Roiana Pihama’s dream of helping to increase numbers of Māori medical professionals has led the 2013 Nga Taiatea Wharekaura graduate into a University of Otago Tū Kahika scholarship programme for young Māori aiming for health sciences careers.
“My biggest motivation for gunning for medicine is that I really want to help people,” Roiana says. “I know there are hardly any Māori doctors. Many Māori people don’t want to visit non-Māori doctors and tell them their life story –they feel more comfortable talking to their own and may put off going to the doctor if they can’t. I want to increase the numbers of Māori doctors and help Māori people.”
The University of Otago Tū Kahika programme supports Māori students through a Foundation Year in Dunedin, preparing them for further study in Otago’s Health Sciences First Year (HSFY) course while guaranteeing accommodation in a residential college, and financial assistance for their tuition fees and accommodation costs. HSFY is a prerequisite for those going on to study Dentistry, Medical Laboratory Science, Medicine, Pharmacy, or Physiotherapy at Otago.
Roiana says it was her sixth form (Year 12) experience within a Gateway careers programme that set her on the road toward a health sciences career.
“I got a placement at Waikato Hospital and it went from there,” Roiana says. “I got to help in the Neonatal Intensive Care Unit, Womens Assessment Unit, Emergency Department and the mental illness centre, Henry Rongomau Bennett. Then the next year I got another hospital placement and a scholarship through Te Puna Oranga that enabled me to gain experience in a whole range of things to do with Health, it was good for me and my experience.
“From there, my mentor Natania Katene was my biggest influence. She knew people who had done Tū Kahika and she visited the University of Otago to see what it was like. She came back and told me all about it – I was really, really interested.
“I didn’t do all the sciences up to NCEA Level Three at high school. I wasn’t confident and HSFY is hard-out as a first academic year. I didn’t want to risk going into it and failing. So I thought, ‘why not do an extra year to get better at the study side of things, but have fun as well?’.”
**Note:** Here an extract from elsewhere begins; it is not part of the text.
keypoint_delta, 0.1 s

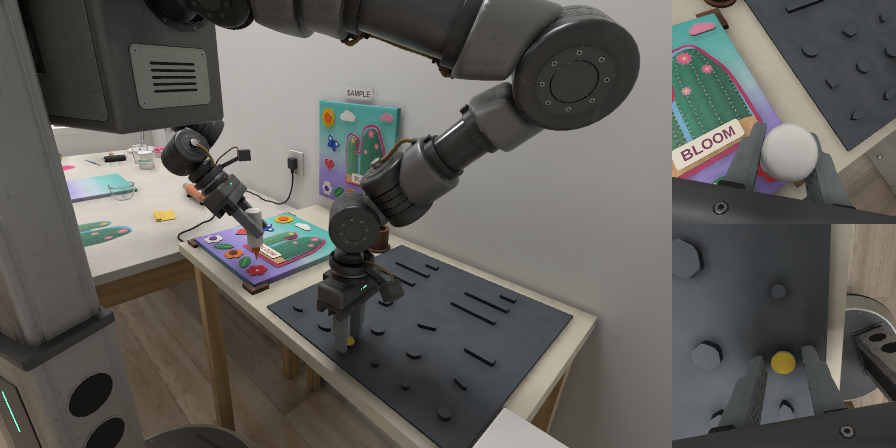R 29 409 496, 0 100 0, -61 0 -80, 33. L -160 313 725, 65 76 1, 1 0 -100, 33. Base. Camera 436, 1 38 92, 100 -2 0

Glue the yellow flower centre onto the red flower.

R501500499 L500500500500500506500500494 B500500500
With affiliations to Waikato and Taranaki iwi, and Rangitaawhi and Ngati Mahanga hapu, plus her demonstrated interest in health sciences, Roiana applied and was accepted for the Tū Kahika programme. The lectures in physics, biology, chemistry, calculus, statistics, English and epidemiology are providing a solid grounding to meet the challenges she will face if she is accepted into Otago’s HSFY course next year.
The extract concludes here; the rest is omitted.